Despite a new law giving workers the right to freely change jobs, the gardeners at Al Bayt and two other stadiums said they were unable to switch employment. “If we could change jobs, everyone would leave!” said one.
The local World Cup organising committee started a programme in 2017 to reimburse stadium workers who had paid recruitment fees. About £20 million has been repaid so far. The Al Bayt gardeners had not received any repayments at the time the Guardian met them. Following the Guardian’s revelations, the men were moved to better accommodation.
Education City stadium
Now head back south to Doha and visit the Education City stadium. It’s been called the “diamond in the desert” on account of its shiny, angled surface.

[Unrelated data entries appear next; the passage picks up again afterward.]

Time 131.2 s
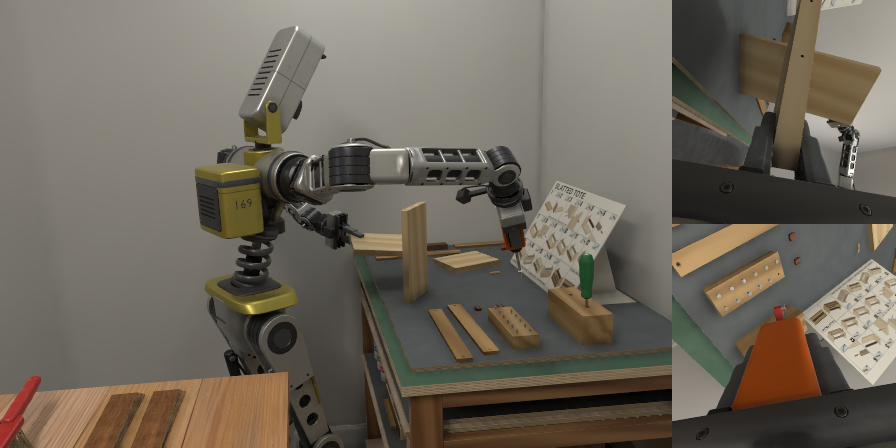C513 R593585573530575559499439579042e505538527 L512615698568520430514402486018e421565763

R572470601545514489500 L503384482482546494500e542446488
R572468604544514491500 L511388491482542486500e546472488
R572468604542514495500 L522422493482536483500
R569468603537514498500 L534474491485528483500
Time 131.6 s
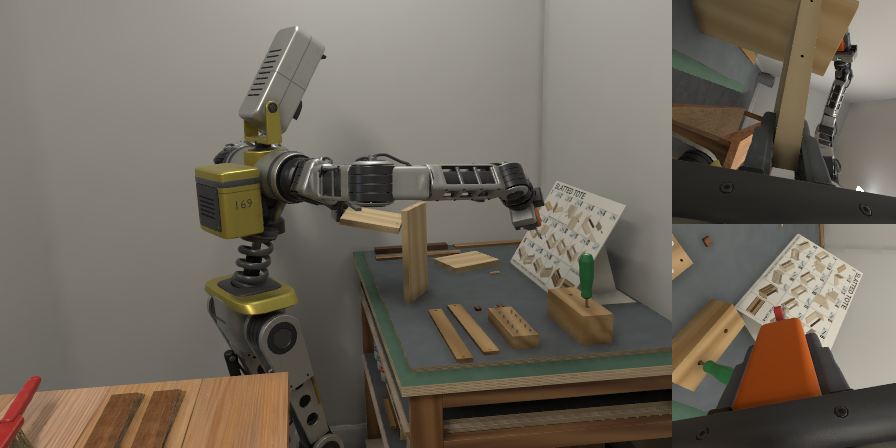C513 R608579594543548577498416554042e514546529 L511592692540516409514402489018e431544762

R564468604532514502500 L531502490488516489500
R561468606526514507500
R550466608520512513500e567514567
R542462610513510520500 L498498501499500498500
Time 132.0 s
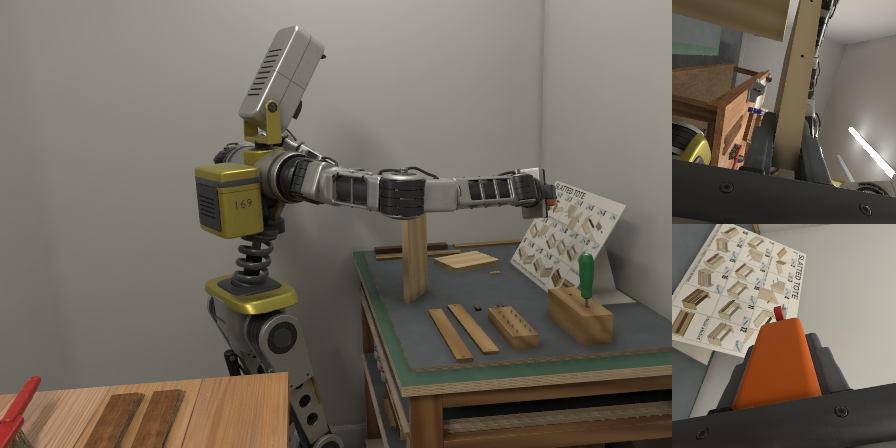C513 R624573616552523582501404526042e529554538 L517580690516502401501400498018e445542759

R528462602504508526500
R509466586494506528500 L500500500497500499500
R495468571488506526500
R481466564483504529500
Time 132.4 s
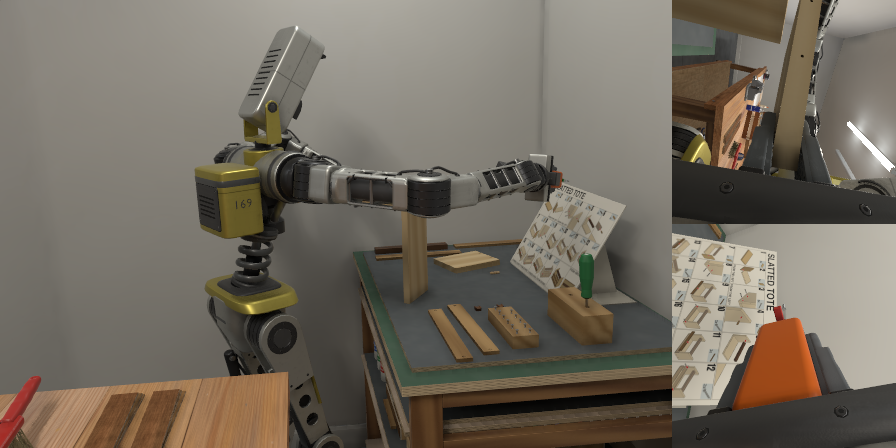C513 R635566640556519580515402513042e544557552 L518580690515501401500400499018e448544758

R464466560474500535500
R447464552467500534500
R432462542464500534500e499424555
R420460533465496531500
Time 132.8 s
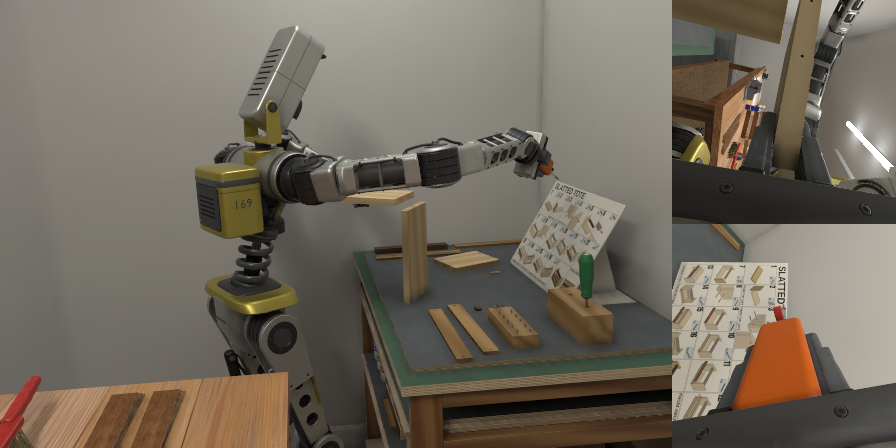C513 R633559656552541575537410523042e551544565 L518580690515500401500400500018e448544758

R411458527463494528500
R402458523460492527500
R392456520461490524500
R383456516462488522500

The construction of stadiums and other World Cup-related infrastructure has created hundreds of thousands of jobs for workers from some of the poorest countries in the region. Some have positive stories to tell; of earning a decent regular wage, which they sent home to pay for a new house or their children’s education. But for a few, their story has a very different ending.
In June 2019, a young Nepali man named Rupchandra Rumba, who worked as a scaffolder at the stadium, woke up gasping for breath in a squalid labour camp nearby. His friends called for help, but it was too late and he died shortly afterwards.

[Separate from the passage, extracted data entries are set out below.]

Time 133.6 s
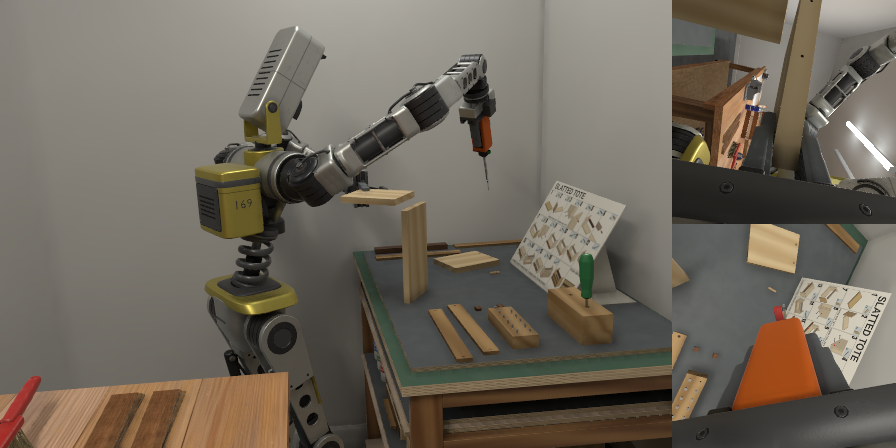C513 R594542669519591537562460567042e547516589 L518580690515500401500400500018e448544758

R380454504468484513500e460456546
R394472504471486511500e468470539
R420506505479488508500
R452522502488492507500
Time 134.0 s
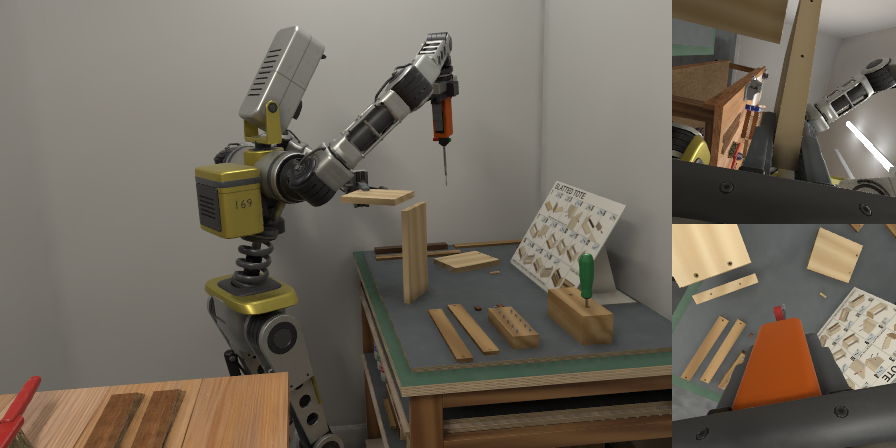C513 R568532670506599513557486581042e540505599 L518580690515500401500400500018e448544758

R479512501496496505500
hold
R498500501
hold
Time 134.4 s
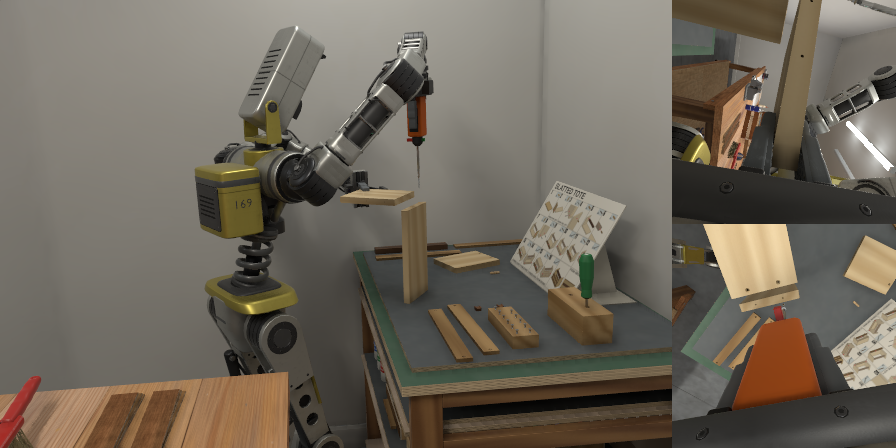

Back in Nepal, his wife, Nirmala Pakrin, has spent the last three and a half years wondering why she has never received compensation from his employer. She can’t understand how a country with so much money will not help pay for her son’s education.
Al Janoub stadium
Keep heading south and you will come to another futuristic arena, resembling a giant white spaceship. It’s called Al Janoub stadium.
Eight years ago, labourers preparing the ground for the stadium told the Guardian they were being paid as little as 45p an hour. They said their passports were held by their manager.
In 2018, another young Nepali, Tej Narayan Tharu was carrying loads high up in the stadium, when he fell to his death through a gap in the walkway.
In Nepal, his wife, Renuka Chaudhary, was left confused and concerned about the future of their four year-old daughter. “I’m so worried. I have no one to earn money for the family now. How can I pay for her education and raise her?” she said.
Sita, Tharu’s mother, said: “I’m heartbroken. My son has gone for ever. He’s never coming back. He has a small daughter. Life is long and hard. How will she survive?”
Chaudhary later received compensation for her husband’s death.